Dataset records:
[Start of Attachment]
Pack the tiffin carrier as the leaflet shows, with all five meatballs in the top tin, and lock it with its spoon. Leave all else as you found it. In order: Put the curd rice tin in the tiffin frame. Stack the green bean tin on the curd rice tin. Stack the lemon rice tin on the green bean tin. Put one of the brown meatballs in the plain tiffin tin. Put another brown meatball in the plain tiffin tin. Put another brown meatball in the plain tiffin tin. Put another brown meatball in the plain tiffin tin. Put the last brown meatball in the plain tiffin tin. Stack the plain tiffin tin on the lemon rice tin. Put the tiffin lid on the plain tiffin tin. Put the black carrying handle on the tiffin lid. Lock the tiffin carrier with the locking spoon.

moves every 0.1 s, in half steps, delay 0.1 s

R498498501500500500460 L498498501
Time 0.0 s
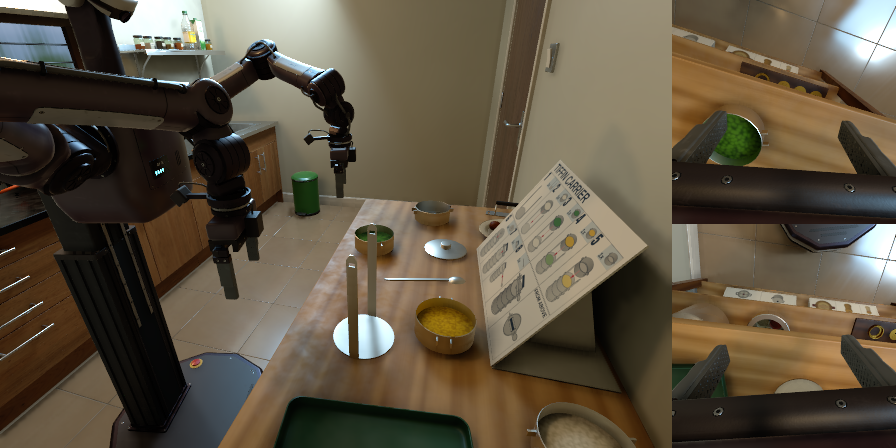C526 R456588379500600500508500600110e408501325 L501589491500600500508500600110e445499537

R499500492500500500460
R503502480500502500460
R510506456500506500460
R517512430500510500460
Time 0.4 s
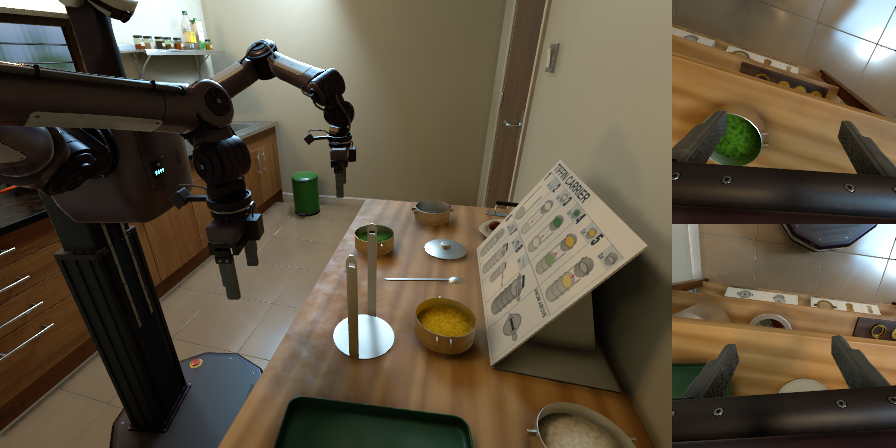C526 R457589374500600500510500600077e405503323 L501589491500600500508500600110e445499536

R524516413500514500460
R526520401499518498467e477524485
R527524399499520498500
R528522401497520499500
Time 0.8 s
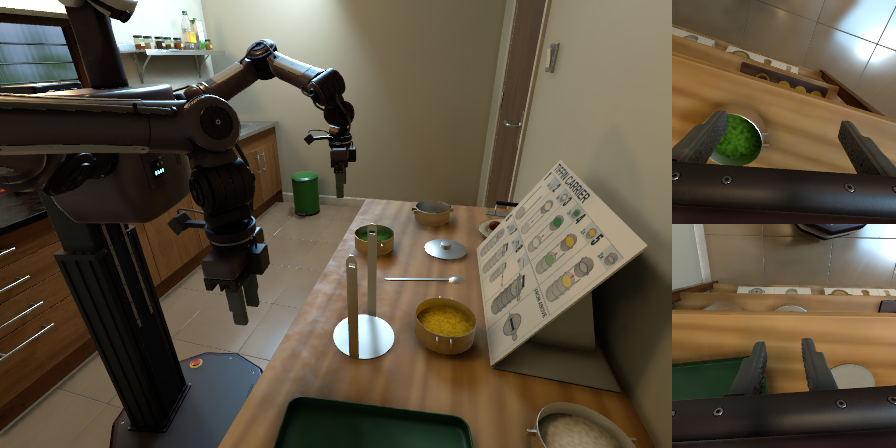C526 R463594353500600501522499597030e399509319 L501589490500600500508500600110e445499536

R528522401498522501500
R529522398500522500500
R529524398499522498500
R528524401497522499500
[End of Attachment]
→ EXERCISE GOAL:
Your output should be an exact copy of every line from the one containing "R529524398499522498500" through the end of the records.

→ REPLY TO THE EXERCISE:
R529524398499522498500
R528524401497522499500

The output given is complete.